As part of my learning process, I am trying to create my own guide that I can use to analyse and criticize buildings.
When a building is conceived and built, the roots of its creation and its external aesthetics are so multi faceted and intertwined, its sometimes hard to understand where to start from to be able to logically and clearly construct a picture in my head as to why a building looks the way it does and why the Architect made decisions to create the form you see when you are standing in the street admiring the building in question.
Definition of Architecture
I think it is important to understand what architecture is and how to define it before you are able to sensibly analyse a building using a process or formula.

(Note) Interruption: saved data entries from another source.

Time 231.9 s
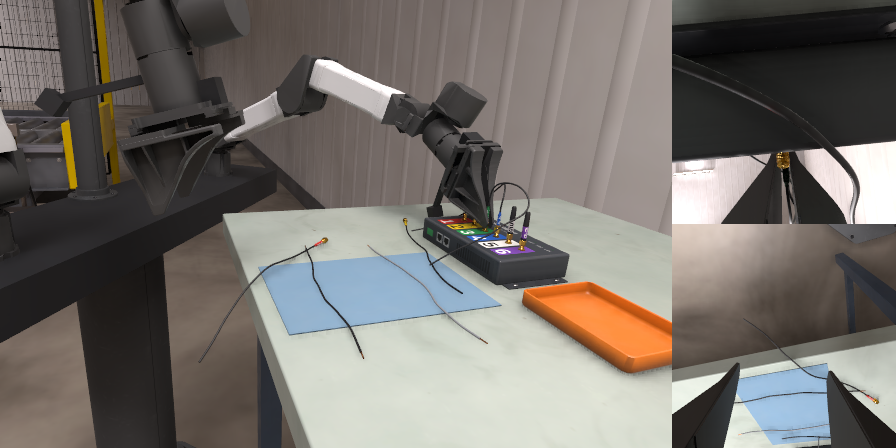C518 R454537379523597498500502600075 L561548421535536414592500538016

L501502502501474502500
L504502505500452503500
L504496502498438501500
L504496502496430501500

To mention the three words “what is architecture?” is an invitation to start a debate that is as big and as comprehensive as inviting an opinion and answer to the question “what is religion?” and will invite many tens of thousands of opinions from scholars artists philosophers over many years.
So in order to keep it very simple, I will suggest that Architecture is an art form as well as a form of construction. The Online Cambridge Dictionary Defines art as “the making of objects, images, music, etc. that are beautiful or that express feelings”

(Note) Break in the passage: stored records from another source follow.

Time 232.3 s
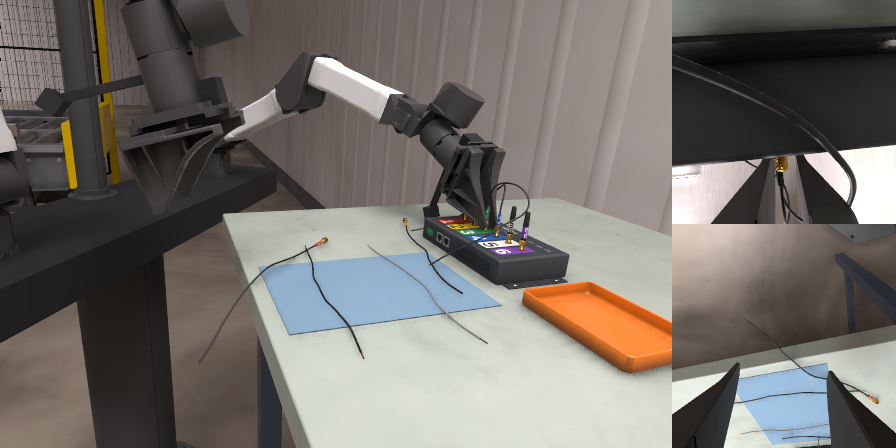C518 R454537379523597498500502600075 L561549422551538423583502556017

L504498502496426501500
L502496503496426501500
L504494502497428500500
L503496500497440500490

Therefore I have decided to approach this subject in two ways,
Objective and Subjective Analysis
Objective being, the facts about the building itself that are non debatable and concrete, literally and Subjective being the artistic side of Architecture which is based on feelings, experience and emotion
Objective Analysis
History
Every building has its place in the timeline of construction and is placed in a particular time that influences its appearance, its use of materials and technologies that were available to the laborers to make a successful building.
Reason for commission
To understand why a need developed to construct a new building at its location, will lead us to understand its physical form and give us a better insight into why the architect made the decisions at the time to create the final view of the building. This also leads into the question of the purpose of the structure, be it retail, residential, commerce, municipality or public.
Environment
This encompasses the main areas, whether the building is in a city or a rural location, including its typography, is it on flat, sloping rocky ground, also taking into what climate zone the site is located - Tropical, Dry, Temperate, Continental and Polar.
Building Materials
The reason different types of materials are chosen for a project cover the following areas
Material Performance - Its physical and sensory aspects
Manufacturing - production process, assembly and finishing
Experience - How a material causes the user to react through perception, association and emotion
Context - Context of sample use, its physical and cultural context
Cost - The budget available for the project in relation to time and location constraints
The Architect - It is possible to categorize this part of the building analysis into both Objective and Subjective as the architect is chosen both for his or her talents as well as their previous projects, reputation, ethics and their cultural background.
Style - This is embedded in the position in time that the building was built allowing it to be historically identifiable
Physical - This can often link in with an architects personality and style of designing in relation to the buildings size, shape, use of texture, colour and light.
Subjective Analysis
Emotion
Buildings always provoke a reaction to the viewer, as mentioned above, their creation form a basis of artistic expression and art is interlinked with emotion, so feelings of happiness, sadness, lightness and darkness are expressions that can be felt from a building's form.
Aesthetics and Beauty
Vitruvius’s Triad
Marcus Vitruvius Pollio was a Roman author and architect, he wrote many books including De Architectura, within this work he conceived the Vitruviun Triad, which consists of three building virtues, firmitas - strength, utilitas - functionality, and venustas - beauty.
It is possible to still apply these virtues by assessing a building though its functional aesthetics and the beauty of how the architect has developed a solution to a problem and how well this works in reality. The difference between a good architect and a great architect is how they have crafted and designed the solution and how beautiful the end product is and how elegant the interaction of use is with the client of the building.